Load multi-channel images from a list of separate channel files.

Required keys are “img_prefix” and “img_info” (a dict that must contain the key “filename”, which is expected to be a list of filenames). Added or updated keys are “filename”, “img”, “img_shape”, “ori_shape” (same as img_shape), “pad_shape” (same as img_shape), “scale_factor” (1.0) and “img_norm_cfg” (means=0 and stds=1).

Parameters

to_float32 (bool) – Whether to convert the loaded image to a float32 numpy array. If set to False, the loaded image is an uint8 array. Defaults to False.
color_type (str) – The flag argument for mmcv.imfrombytes(). Defaults to ‘color’.
file_client_args (dict) – Arguments to instantiate a FileClient. See mmcv.fileio.FileClient for details. Defaults to dict(backend='disk').

__init__(to_float32=False, color_type='unchanged', file_client_args={'backend': 'disk'})[source]¶: Initialize self. See help(type(self)) for accurate signature.

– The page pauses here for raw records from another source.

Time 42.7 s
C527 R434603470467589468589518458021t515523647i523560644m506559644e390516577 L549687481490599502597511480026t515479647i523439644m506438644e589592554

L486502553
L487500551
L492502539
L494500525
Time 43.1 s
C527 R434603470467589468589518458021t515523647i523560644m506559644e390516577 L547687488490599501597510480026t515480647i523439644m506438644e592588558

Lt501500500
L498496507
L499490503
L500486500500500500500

class easycv.datasets.detection.pipelines.LoadAnnotations(with_bbox=True, with_label=True, with_mask=False, with_seg=False, poly2mask=True, file_client_args={'backend': 'disk'})[source]¶

Bases: object

Load multiple types of annotations.

Parameters

with_bbox (bool) – Whether to parse and load the bbox annotation. Default: True.
with_label (bool) – Whether to parse and load the label annotation. Default: True.
with_mask (bool) – Whether to parse and load the mask annotation. Default: False.
with_seg (bool) – Whether to parse and load the semantic segmentation annotation. Default: False.
poly2mask (bool) – Whether to convert the instance masks from polygons to bitmaps. Default: True.
file_client_args (dict) – Arguments to instantiate a FileClient. See mmcv.fileio.FileClient for details. Defaults to dict(backend='disk').

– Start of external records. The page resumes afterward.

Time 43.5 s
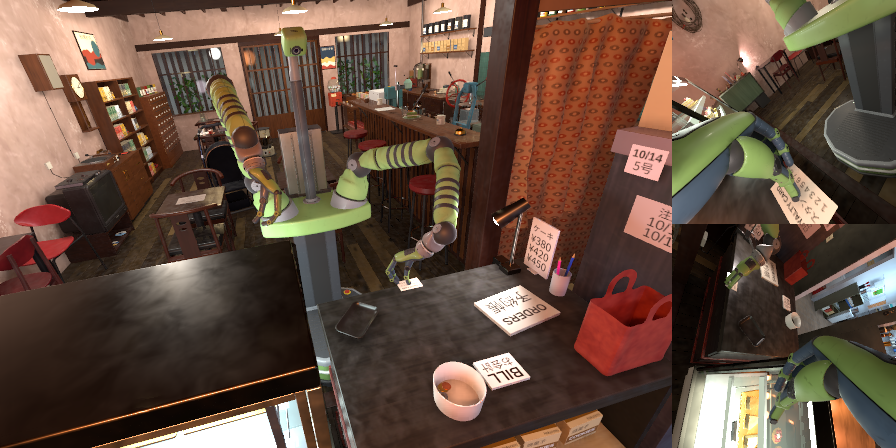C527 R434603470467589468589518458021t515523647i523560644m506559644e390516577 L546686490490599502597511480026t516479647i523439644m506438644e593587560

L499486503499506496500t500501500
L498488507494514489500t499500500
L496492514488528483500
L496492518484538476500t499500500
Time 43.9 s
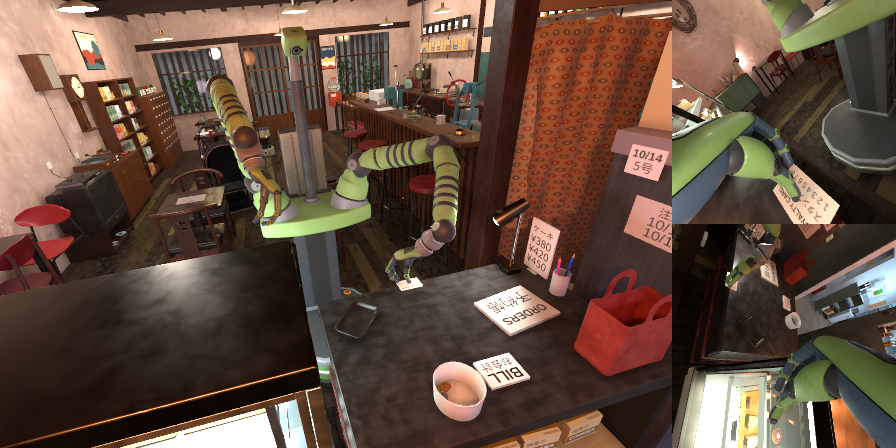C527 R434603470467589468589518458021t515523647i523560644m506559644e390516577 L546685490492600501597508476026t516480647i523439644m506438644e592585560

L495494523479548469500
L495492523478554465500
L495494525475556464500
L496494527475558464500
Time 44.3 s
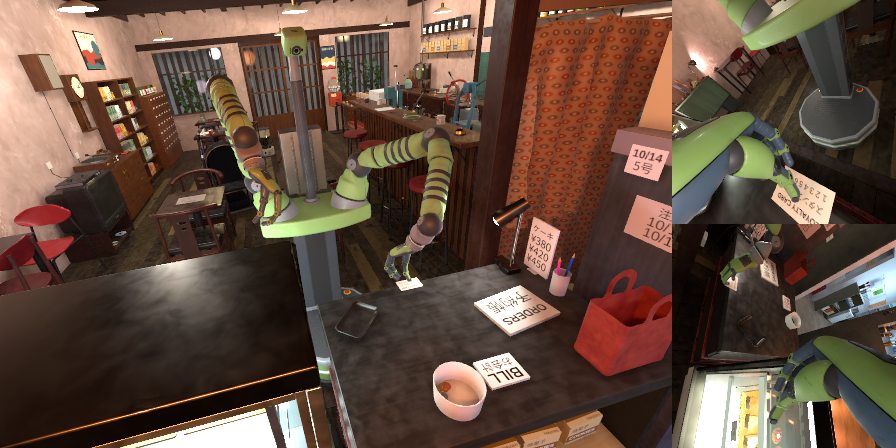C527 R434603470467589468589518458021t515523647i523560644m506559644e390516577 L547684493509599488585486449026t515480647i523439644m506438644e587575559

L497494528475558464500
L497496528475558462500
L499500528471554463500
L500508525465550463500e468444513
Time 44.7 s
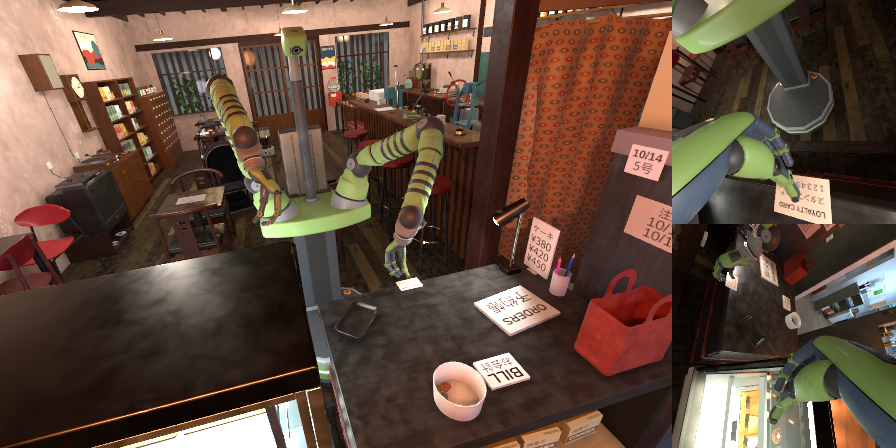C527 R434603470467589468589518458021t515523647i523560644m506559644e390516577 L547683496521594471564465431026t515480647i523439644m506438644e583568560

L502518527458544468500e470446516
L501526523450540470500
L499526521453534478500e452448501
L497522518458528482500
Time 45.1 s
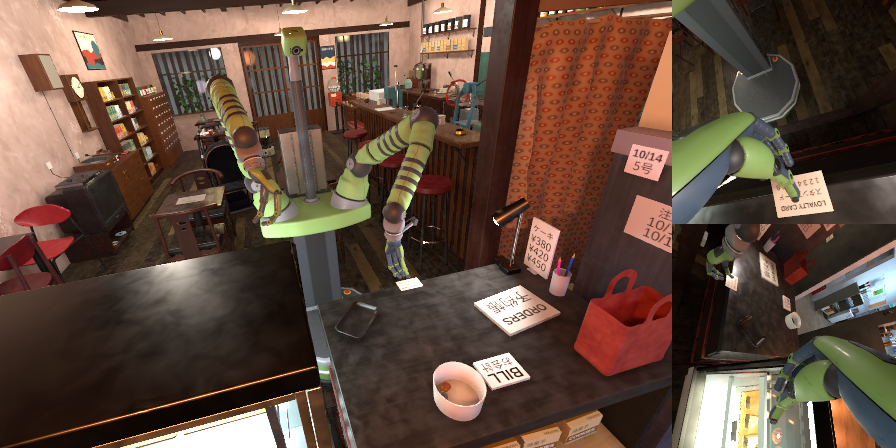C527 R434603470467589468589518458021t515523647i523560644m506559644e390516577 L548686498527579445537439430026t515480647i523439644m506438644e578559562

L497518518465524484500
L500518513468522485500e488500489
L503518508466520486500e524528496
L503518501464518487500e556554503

__init__(with_bbox=True, with_label=True, with_mask=False, with_seg=False, poly2mask=True, file_client_args={'backend': 'disk'})[source]¶: Initialize self. See help(type(self)) for accurate signature.

process_polygons(polygons)[source]¶

Convert polygons to list of ndarray and filter invalid polygons.

Parameters: polygons (list[list]) – Polygons of one instance.
Returns: Processed polygons.
Return type: list[numpy.ndarray]

class easycv.datasets.detection.pipelines.MMMultiScaleFlipAug(transforms, img_scale=None, scale_factor=None, flip=False, flip_direction='horizontal')[source]¶

Bases: object

Test-time augmentation with multiple scales and flipping.

An example configuration is as followed:

img_scale=[(1333, 400), (1333, 800)],
flip=True,
transforms=[
    dict(type='Resize', keep_ratio=True),
    dict(type='RandomFlip'),
    dict(type='Normalize', **img_norm_cfg),
    dict(type='Pad', size_divisor=32),
    dict(type='ImageToTensor', keys=['img']),
    dict(type='Collect', keys=['img']),
]

After MultiScaleFLipAug with above configuration, the results are wrapped into lists of the same length as followed:

dict(
    img=[...],
    img_shape=[...],
    scale=[(1333, 400), (1333, 400), (1333, 800), (1333, 800)]
    flip=[False, True, False, True]
    ...
)

Parameters

transforms (list[dict]) – Transforms to apply in each augmentation.
img_scale (tuple | list[tuple] | None) – Images scales for resizing.
scale_factor (float | list[float] | None) – Scale factors for resizing.
flip (bool) – Whether apply flip augmentation. Default: False.
flip_direction (str | list[str]) – Flip augmentation directions, options are “horizontal”, “vertical” and “diagonal”. If flip_direction is a list, multiple flip augmentations will be applied. It has no effect when flip == False. Default: “horizontal”.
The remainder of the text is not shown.